The cumulative result of these approaches has been a larger, more complicated federal child welfare financing landscape than existed in the 1990s.

These challenges emerged from well-intentioned reform efforts finding openings to advance under the constraints of the political limitations discussed above. 

Leading policymakers and advocates have long been aware of these challenges. Given the trade-offs before them, they have made strategically rational choices.

Each intervention made the system marginally more functional, but also more layered. 

Ironically, this may mean the system today would benefit even more from rationalization than it would have three decades ago — even as the political conditions for doing so remain elusive.

When Financing Reform Becomes Possible

In this polarized era, what might lead to a serious discussion of financing reform? 

Either it needs to become a priority for one party – time to pitch those 2028 Presidential candidates! - or bipartisan common ground needs to be found.

Perhaps there are some grounds for optimism. 

For one, given how federal child welfare funding streams have multiplied since the 1990s, it might be possible to broaden the discussion beyond a simple debate over whether to block grant IV-E or not to block grant, which has often sidetracked negotiations.

As we described last August, the entitlement nature of IV-E has become increasingly murky, particularly given the archaic nature of the eligibility lookback. 

The value of the current foster care entitlement may not be what it once was. 

There are likely ways to square the competing claims for maintaining open-ended funding connected to actual families while creating greater flexibility for the resources that mostly support state and tribal systems and capacity.

The Question Reform Cannot Avoid

Even if a policy window opens, financing reform cannot proceed without confronting a more basic issue: what is federal child welfare policy actually trying to solve?

A coherent financing reform plan should be based on a vision for the federal role in child welfare. 

What are the national priorities that should be supported with federal funding? 

Answering that is important for designing a financing framework that marshals them together in service of a shared vision as opposed to setting them at cross-purposes with one another. 

For example, should federal child welfare policy be focused on: 

  • Ensuring a home for every foster child?

  • Supporting states and locals in stabilizing families?

  • Preventing child fatalities?

  • Finding permanency for every child?

  • Particular populations, such as new parents or older foster youth?

Absent a clearer theory of purpose, financing debates default to structure rather than substance: block grant or entitlement, flexibility or control, capped or open-ended funding. 

These debates tend to consume political oxygen without resolving how federal investments should be aligned with outcomes.

Only once there is greater clarity about the role federal funding is meant to play can questions of accountability, performance measurement, and transitions from existing funding streams be meaningfully addressed in service of a clear role. 

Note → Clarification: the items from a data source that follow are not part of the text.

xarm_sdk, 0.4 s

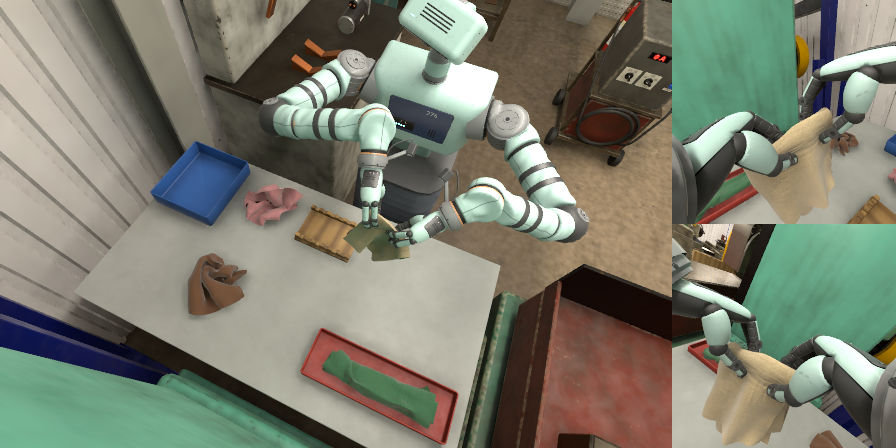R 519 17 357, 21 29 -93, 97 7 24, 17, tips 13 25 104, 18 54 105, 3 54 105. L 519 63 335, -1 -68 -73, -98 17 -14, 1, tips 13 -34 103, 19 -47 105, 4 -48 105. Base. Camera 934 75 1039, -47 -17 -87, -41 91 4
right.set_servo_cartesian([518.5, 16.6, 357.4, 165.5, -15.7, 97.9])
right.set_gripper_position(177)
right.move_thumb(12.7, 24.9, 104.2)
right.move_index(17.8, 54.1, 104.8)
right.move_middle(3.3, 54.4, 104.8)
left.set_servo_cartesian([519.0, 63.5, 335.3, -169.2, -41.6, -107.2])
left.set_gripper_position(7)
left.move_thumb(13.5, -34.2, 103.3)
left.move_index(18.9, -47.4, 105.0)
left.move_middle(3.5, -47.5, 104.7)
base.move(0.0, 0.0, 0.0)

Those transition questions — particularly the distributional consequences across states — remain among the most politically sensitive elements of any reform effort.

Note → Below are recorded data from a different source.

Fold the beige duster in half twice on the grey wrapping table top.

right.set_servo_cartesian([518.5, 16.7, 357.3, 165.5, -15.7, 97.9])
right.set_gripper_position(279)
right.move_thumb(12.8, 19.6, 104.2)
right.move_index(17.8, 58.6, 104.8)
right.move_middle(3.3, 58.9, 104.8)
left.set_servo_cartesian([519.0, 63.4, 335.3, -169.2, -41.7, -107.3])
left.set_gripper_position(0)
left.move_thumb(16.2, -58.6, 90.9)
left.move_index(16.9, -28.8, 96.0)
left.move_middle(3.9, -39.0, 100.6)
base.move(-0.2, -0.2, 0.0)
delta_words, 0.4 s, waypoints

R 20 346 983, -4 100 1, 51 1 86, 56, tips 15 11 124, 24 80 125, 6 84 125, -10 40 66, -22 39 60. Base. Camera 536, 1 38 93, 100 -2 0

Where the Pressure Has to Come From

The recent BPC recommendations represent one attempt at working through the trade-offs.

Now the key question of the moment is what other ideas leaders across the field have to bring into conversation with the BBC Blueprint.

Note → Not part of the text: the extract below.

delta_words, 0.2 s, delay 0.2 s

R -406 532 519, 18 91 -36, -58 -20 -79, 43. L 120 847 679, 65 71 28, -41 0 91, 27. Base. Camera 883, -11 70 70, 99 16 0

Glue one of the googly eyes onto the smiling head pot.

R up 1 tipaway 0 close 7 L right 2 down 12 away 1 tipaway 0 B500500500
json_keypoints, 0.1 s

When financing conversations do move, they are typically anchored by externally generated frameworks that make tradeoffs explicit. 

The value of efforts like the BPC’s blueprint lies less in any single recommendation than in forcing a system-level conversation about purpose, structure, and accountability — questions Congress has repeatedly deferred. 

With few child welfare experts positioned in political leadership roles in Washington, the burden of framing reforms falls largely outside government. 

Without that groundwork, the system defaults to incremental fixes that ease pressure but add complexity.

Until the core question of what federal child welfare financing is meant to accomplish is confronted directly, reform will remain episodic and fragile — regardless of how often the conversation resurfaces.